CREATE INDEX idx_user_timestamp ON my_table(user_id, timestamp);
3. Data Sharding/spliting
Shard your data manually or through schema design to distribute load across multiple nodes.
Horizontal Sharding/splitting
- Split/sharding Data: Divide your data into smaller pieces. For example, you can partition by user ID.
PRIMARY KEY (shard_id, user_id)
4. Query Design
Optimize your queries to avoid hotspotting:
Use Range Queries
- Spread Range Queries:: When querying data, use range queries that span multiple partitions.
SELECT * FROM my_table WHERE timestamp BETWEEN '2024-06-01' AND '2024-06-10';
5. Configuring Spanner
Leverage Cloud Spanner configurations:
Splitting and Partitioning
- Pre-split Data: Pre-split data into multiple ranges to distribute load.
- Manual Split: You can manually split a table to ensure better distribution
gcloud spanner databases execute-sql your-database-id --sql="ALTER TABLE your-table-name SPLIT AT (value);"
How To Identifying Hot Spots
To identify hot spots, you can monitor the following metrics in Cloud Spanner:
- High Latency: Increased read or write latencies can indicate hot spots.
- CPU Utilization: Uneven CPU utilization across nodes might point to hot spots.
- RPC Metrics: Metrics such as
reads
,writes
, andcommits
can help identify patterns of hot spotting.
Practical Example
Suppose you have a table with user transactions, and you currently use an auto-incrementing integer as the primary key. This could lead to hot spotting. Here’s how you can mitigate it:
Current Schema – The following schema causes hot spotting.
-- following schema desing cause the hotspotting
CREATE TABLE Transactions (
TransactionID INT64 NOT NULL,
UserID INT64 NOT NULL,
Timestamp TIMESTAMP NOT NULL,
Amount FLOAT64
) PRIMARY KEY (TransactionID);
1. Improved Schema – following are different way’s to improve the schema to avoid hot spotting.

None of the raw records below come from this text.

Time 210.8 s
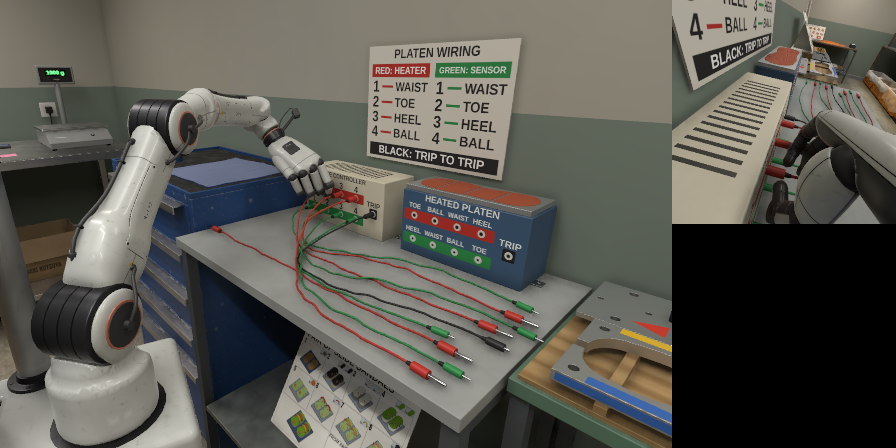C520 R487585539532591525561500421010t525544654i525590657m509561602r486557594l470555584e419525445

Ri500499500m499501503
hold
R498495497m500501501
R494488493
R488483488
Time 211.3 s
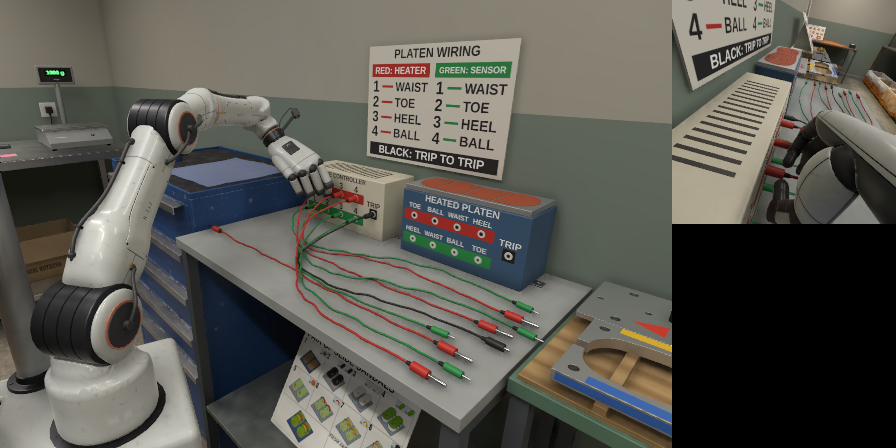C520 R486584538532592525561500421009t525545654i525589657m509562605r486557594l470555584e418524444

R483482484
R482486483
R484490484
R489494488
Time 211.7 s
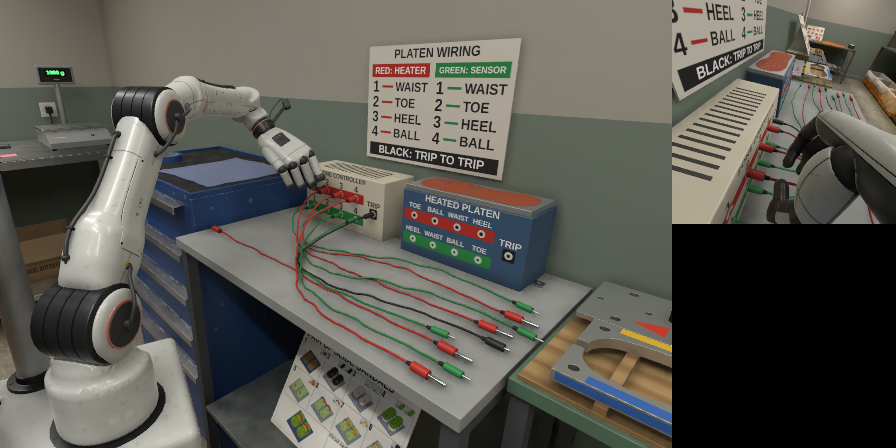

- Add a random shard/split ID to distribute load:
GenerateShardID
/splitid using a random number generator or hash function.
Using theFARM_FINGERPRINT
function, we’ll insert data into theTransactions
table with a generatedShardID
.
CREATE TABLE Transactions (
ShardID INT64 NOT NULL,
TransactionID INT64 NOT NULL,
UserID INT64 NOT NULL,
Timestamp TIMESTAMP NOT NULL,
Amount FLOAT64
) PRIMARY KEY (ShardID, TransactionID);
INSERT INTO Transactions (ShardID, TransactionID, UserID, Timestamp, Amount)

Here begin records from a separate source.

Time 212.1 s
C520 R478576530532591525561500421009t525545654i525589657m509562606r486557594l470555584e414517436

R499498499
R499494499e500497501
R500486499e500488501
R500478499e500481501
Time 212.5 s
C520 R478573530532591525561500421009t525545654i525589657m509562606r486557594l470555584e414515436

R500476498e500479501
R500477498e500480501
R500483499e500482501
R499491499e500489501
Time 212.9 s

VALUES (MOD(FARM_FINGERPRINT(CAST(123 AS STRING)), 10), 1, 123, '2024-06-13T12:34:56Z', 100.0);
Google cloud sql example
CREATE TABLE UserAccessLog (
ShardId INT64 NOT NULL
AS (MOD(FARM_FINGERPRINT(CAST(LastAccess AS STRING)), 2048)) STORED,
LastAccess TIMESTAMP NOT NULL,
UserId INT64 NOT NULL,
) PRIMARY KEY (ShardId, LastAccess, UserId);
2. Improved Schema with Hashing
- Hash the user ID to create a more even distribution:
- Use a function to hash
UserID
before inserting it into the table.
CREATE TABLE Transactions (
HashedUserID STRING(64) NOT NULL,
TransactionID INT64 NOT NULL,
UserID INT64 NOT NULL,
Timestamp TIMESTAMP NOT NULL,
Amount FLOAT64
) PRIMARY KEY (HashedUserID, TransactionID);
Conclusion
By understanding the causes of hot spotting and implementing strategies to distribute load more evenly across your database, you can significantly improve the performance and scalability of your Cloud Spanner instances. Regular monitoring and proactive schema design are key to avoiding hot spots and ensuring efficient operation.